What Makes You Beautiful In Mind, Body And Spirit?
Getting married is the most enjoyable feeling ever and now that I have a son, I feel so fulfilled. But changes will always happen, some will make you happy and others will haunt you… And there is one change that is starting to haunt me now!
After I gave birth, I gained weight and I lost that slender body with those curves. Ha! I’m starting to miss it now and at times like this I begin to feel a little sad on how I look today. Sometimes I ask my husband if I still look, you know, okay… and he will always say, “you look fine”, but I know that he is just too careful, never wanting to hurt my feelings. Reality bites, every time I try to get into my old jeans, but I can not manage to button them up, no matter how hard I try! Ugh! My blouses and t shirts are tight too! And the extra layers of fat are showing, so obvious, I feel so bad about it. Well a perfect time to go out and shop for new clothes and lift my spirits perhaps. But then the lady asks what size I want, and I tell her in a low voice… “Large” Ha! That hits me hard and knocks me once again!

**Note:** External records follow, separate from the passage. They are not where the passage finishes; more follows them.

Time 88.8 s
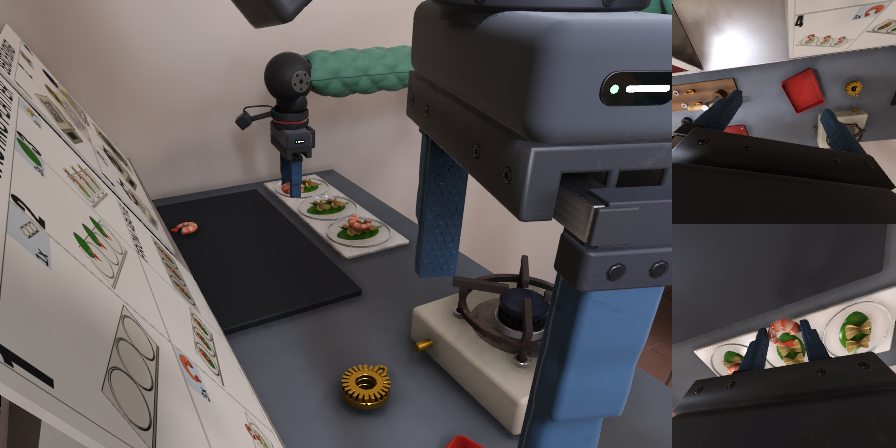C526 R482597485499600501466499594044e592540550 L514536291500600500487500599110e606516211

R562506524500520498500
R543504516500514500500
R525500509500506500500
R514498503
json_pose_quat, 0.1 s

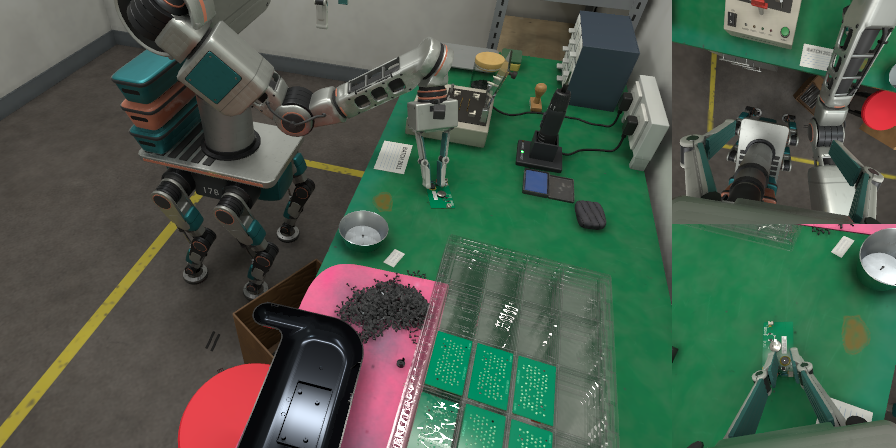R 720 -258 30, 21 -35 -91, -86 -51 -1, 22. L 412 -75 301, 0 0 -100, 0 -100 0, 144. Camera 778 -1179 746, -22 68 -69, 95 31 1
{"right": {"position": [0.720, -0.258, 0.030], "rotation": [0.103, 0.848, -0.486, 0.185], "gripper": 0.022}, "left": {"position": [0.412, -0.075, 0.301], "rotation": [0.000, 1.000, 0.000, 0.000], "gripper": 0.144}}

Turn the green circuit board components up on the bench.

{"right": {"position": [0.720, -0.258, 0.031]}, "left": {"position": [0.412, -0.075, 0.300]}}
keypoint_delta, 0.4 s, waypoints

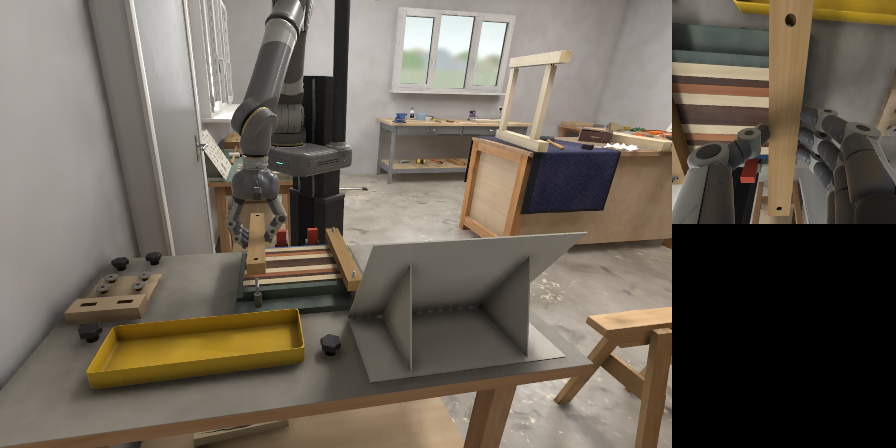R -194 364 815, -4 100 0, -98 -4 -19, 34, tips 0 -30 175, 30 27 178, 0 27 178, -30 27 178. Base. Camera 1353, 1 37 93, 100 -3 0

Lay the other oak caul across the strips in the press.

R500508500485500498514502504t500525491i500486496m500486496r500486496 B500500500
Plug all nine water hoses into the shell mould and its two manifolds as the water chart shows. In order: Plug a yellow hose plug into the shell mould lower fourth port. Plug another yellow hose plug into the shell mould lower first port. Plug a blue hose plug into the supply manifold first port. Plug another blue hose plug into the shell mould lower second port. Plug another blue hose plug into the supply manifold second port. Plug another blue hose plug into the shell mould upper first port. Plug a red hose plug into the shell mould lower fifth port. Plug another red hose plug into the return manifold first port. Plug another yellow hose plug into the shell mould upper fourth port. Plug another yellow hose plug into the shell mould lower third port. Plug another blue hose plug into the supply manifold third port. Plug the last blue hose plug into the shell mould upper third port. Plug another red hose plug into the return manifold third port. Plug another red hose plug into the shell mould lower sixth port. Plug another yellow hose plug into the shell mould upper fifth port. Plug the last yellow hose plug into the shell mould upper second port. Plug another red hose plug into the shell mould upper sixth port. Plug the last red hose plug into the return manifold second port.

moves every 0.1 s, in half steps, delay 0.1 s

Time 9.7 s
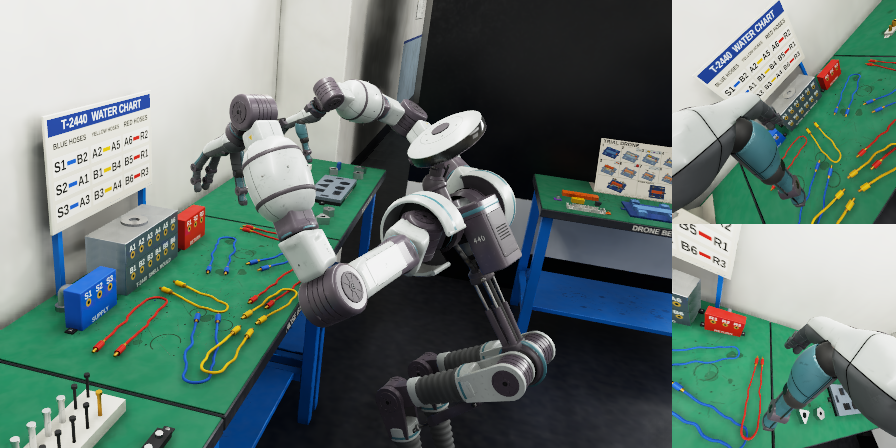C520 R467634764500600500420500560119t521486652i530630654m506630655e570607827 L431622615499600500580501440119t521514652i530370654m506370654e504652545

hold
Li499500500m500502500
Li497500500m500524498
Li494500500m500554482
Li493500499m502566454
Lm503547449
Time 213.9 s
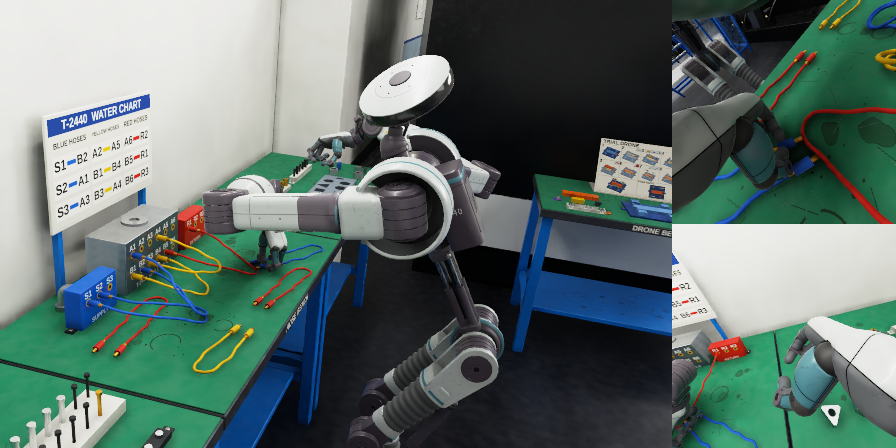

So I decide to lose weight and get exercising, I am so full of good intentions at the start! I try it all, hip hop, abs, yoga, Pilates, taebo! Oh yes all of them! But I never really succeed at any, I lack the motivation and self discipline needed, and I blame it on my asthma, and remind myself that I could never do vigorous training, always excused as a kid. What more now? It’s difficult now that I’m a mother, I’ve become more delicate.
So if I can’t lose weight then it’s time to start feeling good about myself just as I am, size doesn’t really matter, but the person that I am does! It’s time to accept the fact that I am a bit bulky now, but that I am still pretty, inside and out! So to enhance that beauty, I can go for making the most of myself with the help of make-up, choosing the right outfits that will help me look a bit thinner, and boost that confidence in me. “I AM BEAUTIFUL!”(Laughing). Making sure that I look presentable when I’m with people, and especially for my husband, feels good (smiles). I just don’t allow the insecurities to eat me up anymore, and I can still do something better for myself.
What makes you really beautiful is feeling good about yourself, accepting your weaknesses and making the best use of your strengths. It’s not all physical; the purest part comes from within.